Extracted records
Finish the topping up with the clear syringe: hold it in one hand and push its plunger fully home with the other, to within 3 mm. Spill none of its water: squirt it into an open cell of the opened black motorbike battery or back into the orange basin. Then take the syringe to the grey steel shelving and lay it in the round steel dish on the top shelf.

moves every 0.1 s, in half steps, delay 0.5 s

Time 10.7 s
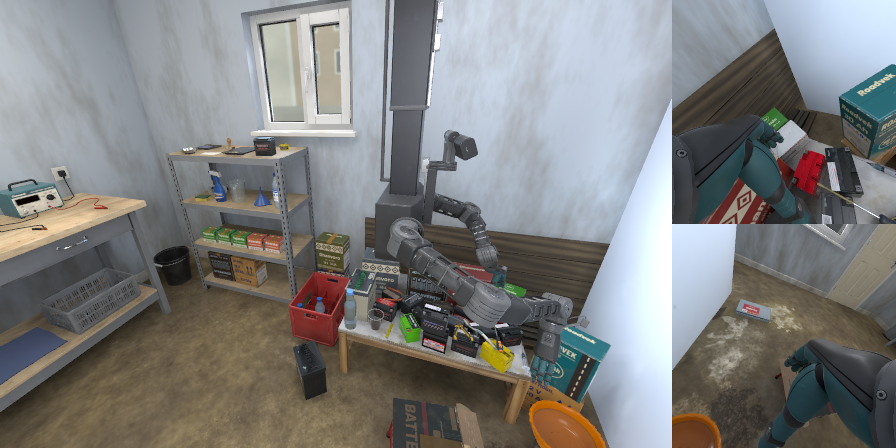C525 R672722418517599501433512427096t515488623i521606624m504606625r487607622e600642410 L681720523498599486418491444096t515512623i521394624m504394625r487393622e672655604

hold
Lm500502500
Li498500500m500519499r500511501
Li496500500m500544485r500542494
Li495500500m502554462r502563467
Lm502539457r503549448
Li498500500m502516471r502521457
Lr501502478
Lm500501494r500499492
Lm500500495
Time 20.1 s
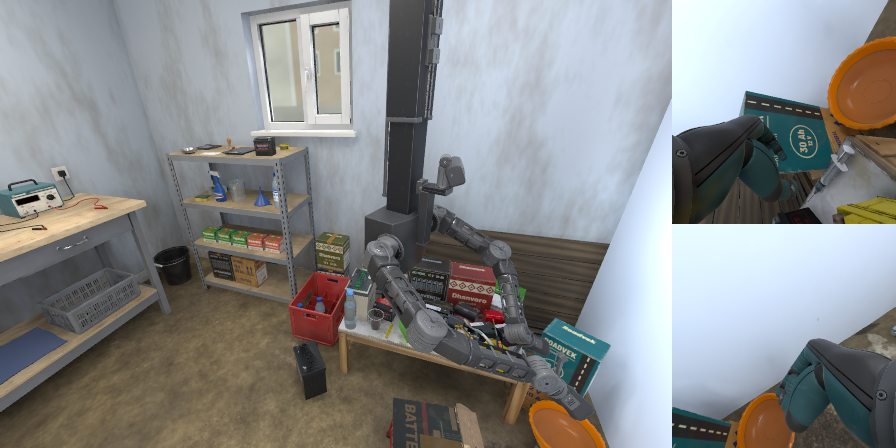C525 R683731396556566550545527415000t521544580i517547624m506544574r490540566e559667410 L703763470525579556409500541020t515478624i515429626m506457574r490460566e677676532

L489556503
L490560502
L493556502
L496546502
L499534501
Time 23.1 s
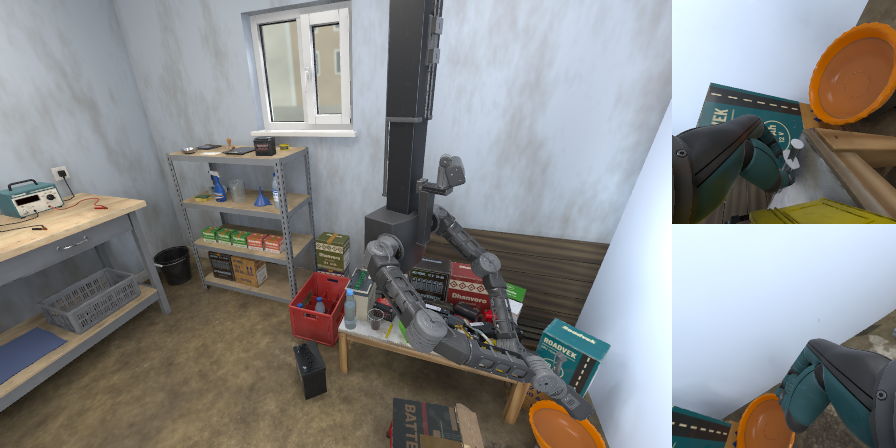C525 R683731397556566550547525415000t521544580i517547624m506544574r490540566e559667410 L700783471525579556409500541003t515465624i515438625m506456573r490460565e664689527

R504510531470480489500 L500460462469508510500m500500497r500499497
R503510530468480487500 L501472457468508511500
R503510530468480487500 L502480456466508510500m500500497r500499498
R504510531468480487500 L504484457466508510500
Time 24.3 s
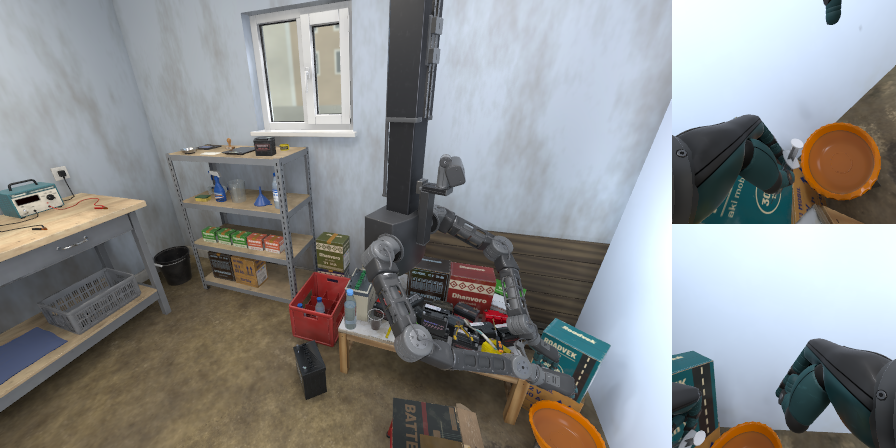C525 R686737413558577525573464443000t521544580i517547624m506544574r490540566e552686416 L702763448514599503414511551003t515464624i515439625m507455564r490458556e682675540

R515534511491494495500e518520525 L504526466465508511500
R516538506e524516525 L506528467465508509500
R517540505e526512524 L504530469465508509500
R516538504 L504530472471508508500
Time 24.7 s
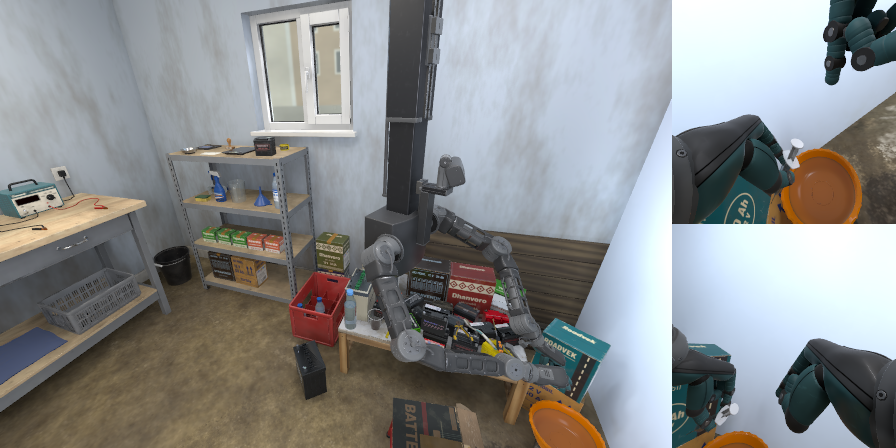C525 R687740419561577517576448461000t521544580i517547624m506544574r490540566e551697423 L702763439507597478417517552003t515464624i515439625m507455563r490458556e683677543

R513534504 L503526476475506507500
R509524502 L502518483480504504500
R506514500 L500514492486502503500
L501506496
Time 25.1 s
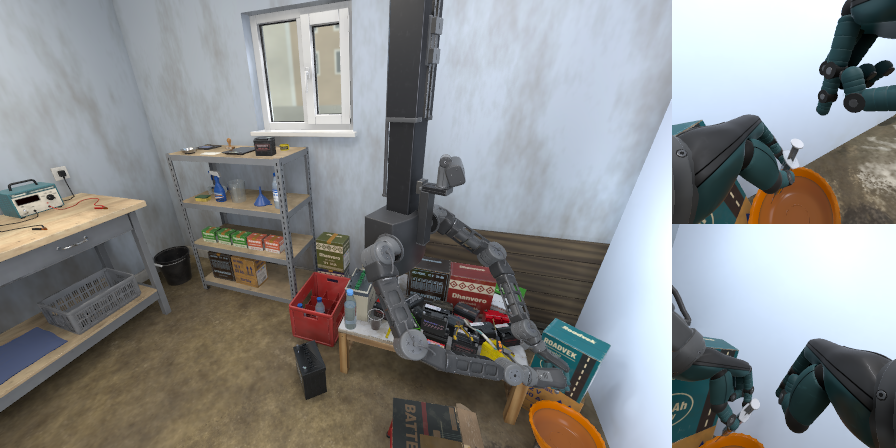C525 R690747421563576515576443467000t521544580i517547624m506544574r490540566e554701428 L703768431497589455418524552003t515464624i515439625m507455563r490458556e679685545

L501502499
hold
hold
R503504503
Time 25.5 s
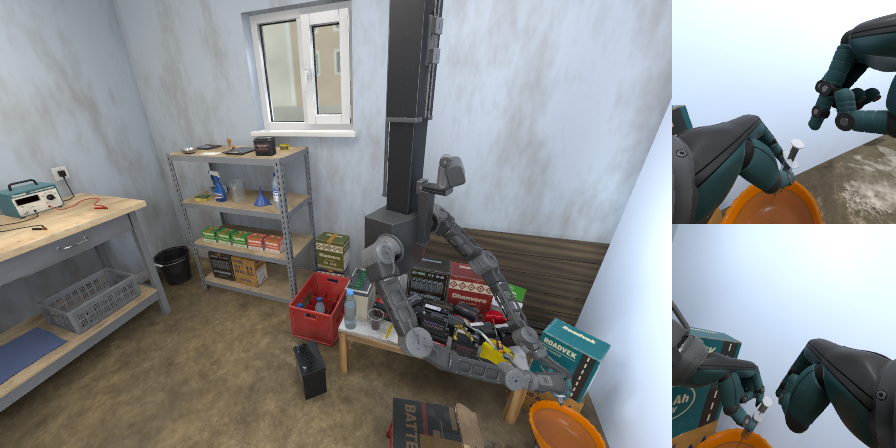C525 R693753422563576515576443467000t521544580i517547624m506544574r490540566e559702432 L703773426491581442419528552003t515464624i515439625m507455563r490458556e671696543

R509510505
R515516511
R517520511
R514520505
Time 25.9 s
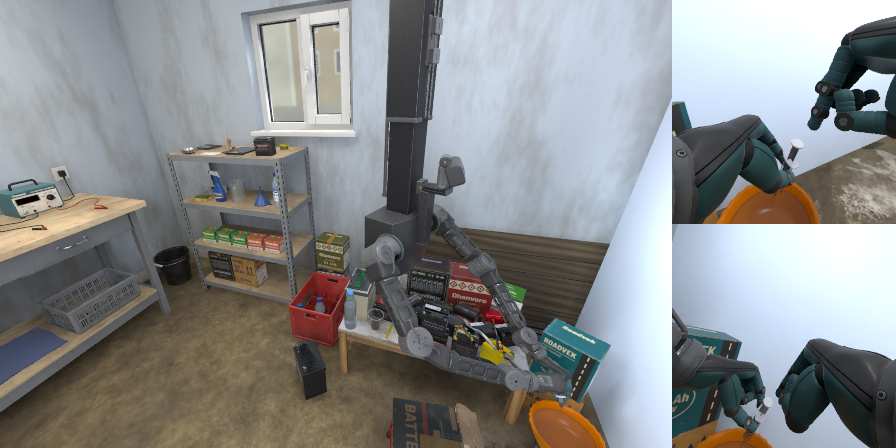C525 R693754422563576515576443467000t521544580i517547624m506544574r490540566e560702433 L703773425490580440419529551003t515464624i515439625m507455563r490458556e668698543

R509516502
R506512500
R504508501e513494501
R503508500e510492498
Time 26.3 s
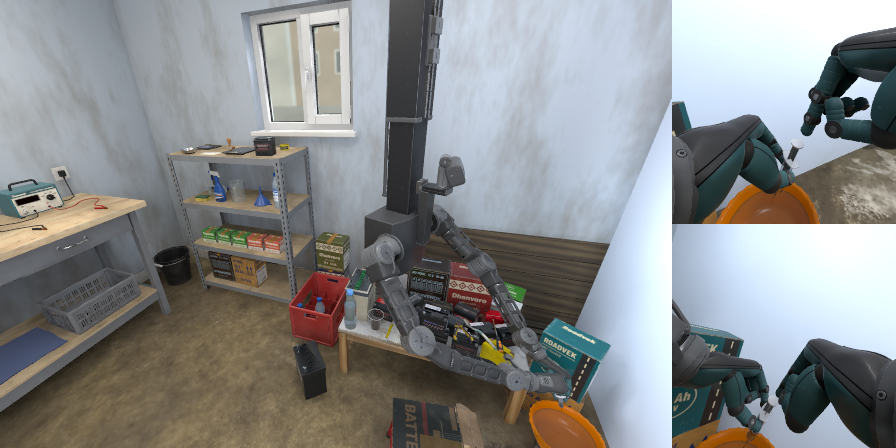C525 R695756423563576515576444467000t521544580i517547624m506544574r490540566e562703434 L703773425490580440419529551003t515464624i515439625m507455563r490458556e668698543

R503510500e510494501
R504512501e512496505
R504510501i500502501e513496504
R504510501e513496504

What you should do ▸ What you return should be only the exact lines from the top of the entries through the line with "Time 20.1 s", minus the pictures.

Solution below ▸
Finish the topping up with the clear syringe: hold it in one hand and push its plunger fully home with the other, to within 3 mm. Spill none of its water: squirt it into an open cell of the opened black motorbike battery or back into the orange basin. Then take the syringe to the grey steel shelving and lay it in the round steel dish on the top shelf.

moves every 0.1 s, in half steps, delay 0.5 s

Time 10.7 s
C525 R672722418517599501433512427096t515488623i521606624m504606625r487607622e600642410 L681720523498599486418491444096t515512623i521394624m504394625r487393622e672655604

hold
Lm500502500
Li498500500m500519499r500511501
Li496500500m500544485r500542494
Li495500500m502554462r502563467
Lm502539457r503549448
Li498500500m502516471r502521457
Lr501502478
Lm500501494r500499492
Lm500500495
Time 20.1 s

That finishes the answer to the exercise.